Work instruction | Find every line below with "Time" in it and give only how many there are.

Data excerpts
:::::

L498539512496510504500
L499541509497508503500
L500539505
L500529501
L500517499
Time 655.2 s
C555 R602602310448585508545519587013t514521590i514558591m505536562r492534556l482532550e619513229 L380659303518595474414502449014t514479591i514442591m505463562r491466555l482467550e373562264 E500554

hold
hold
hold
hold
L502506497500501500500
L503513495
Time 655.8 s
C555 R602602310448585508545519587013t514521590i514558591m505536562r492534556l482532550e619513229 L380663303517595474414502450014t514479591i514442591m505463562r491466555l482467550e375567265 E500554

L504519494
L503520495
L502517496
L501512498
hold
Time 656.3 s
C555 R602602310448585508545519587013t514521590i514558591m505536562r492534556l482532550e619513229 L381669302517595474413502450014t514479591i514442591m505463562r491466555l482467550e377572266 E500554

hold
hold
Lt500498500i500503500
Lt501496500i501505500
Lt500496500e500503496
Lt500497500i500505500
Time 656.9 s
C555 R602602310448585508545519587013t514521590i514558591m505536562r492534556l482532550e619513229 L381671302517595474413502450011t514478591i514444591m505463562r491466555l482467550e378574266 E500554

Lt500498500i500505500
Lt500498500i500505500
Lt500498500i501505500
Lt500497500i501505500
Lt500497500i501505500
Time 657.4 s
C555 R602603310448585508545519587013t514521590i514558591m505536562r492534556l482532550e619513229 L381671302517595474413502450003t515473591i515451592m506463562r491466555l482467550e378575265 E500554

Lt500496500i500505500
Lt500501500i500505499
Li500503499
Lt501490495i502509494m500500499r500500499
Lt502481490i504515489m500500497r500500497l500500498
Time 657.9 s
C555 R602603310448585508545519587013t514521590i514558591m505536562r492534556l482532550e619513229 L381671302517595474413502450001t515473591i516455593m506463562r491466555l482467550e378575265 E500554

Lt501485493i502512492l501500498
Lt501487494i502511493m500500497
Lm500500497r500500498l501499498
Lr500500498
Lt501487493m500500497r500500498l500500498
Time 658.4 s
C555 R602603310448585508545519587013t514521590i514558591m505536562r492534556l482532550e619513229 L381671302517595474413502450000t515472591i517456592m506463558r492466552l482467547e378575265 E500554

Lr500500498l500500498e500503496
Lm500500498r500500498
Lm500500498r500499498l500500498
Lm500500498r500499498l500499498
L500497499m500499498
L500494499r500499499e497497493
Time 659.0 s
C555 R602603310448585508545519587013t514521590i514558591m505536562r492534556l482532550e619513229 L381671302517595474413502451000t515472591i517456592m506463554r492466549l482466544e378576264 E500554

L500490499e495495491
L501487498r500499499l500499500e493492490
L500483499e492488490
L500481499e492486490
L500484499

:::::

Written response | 8